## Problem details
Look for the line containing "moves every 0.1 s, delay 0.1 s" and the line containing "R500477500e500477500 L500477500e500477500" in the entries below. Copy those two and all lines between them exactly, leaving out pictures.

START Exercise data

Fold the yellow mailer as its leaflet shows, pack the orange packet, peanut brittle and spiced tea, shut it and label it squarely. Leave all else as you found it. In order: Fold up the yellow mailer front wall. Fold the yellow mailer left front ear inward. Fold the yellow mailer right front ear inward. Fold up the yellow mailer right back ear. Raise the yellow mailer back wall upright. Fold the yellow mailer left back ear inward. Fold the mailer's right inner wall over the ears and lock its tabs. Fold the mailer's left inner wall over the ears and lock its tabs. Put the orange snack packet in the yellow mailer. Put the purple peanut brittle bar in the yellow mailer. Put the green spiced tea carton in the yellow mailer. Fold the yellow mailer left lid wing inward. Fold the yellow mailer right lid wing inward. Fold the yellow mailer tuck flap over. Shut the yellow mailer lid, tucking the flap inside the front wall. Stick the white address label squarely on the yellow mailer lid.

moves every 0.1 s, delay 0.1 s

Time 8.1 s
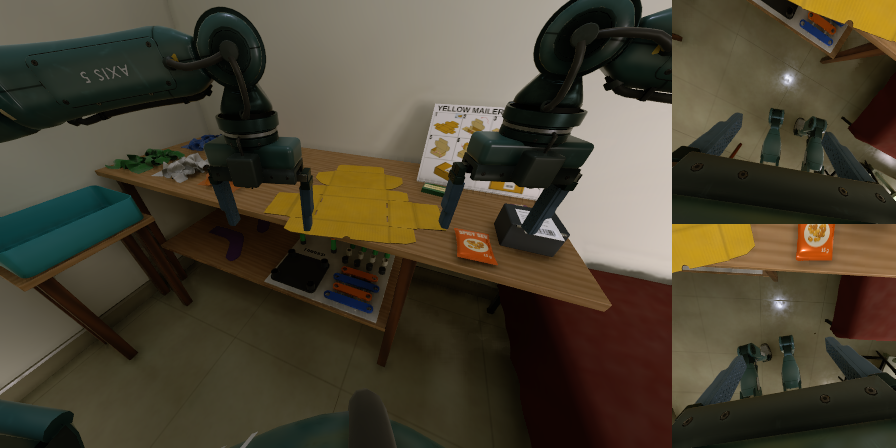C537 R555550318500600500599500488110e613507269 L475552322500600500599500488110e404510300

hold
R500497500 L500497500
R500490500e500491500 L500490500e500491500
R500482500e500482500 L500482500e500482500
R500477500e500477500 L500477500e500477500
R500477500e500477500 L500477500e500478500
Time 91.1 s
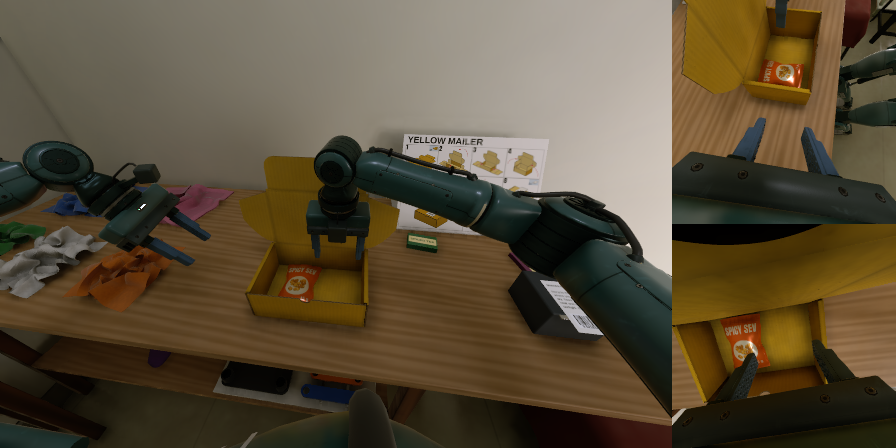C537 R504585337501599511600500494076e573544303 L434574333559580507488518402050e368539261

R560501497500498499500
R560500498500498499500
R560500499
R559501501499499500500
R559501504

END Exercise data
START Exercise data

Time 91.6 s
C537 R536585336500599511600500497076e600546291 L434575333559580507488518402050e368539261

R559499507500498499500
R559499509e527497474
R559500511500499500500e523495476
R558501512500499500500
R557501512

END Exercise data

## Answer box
moves every 0.1 s, delay 0.1 s

Time 8.1 s
C537 R555550318500600500599500488110e613507269 L475552322500600500599500488110e404510300

hold
R500497500 L500497500
R500490500e500491500 L500490500e500491500
R500482500e500482500 L500482500e500482500
R500477500e500477500 L500477500e500477500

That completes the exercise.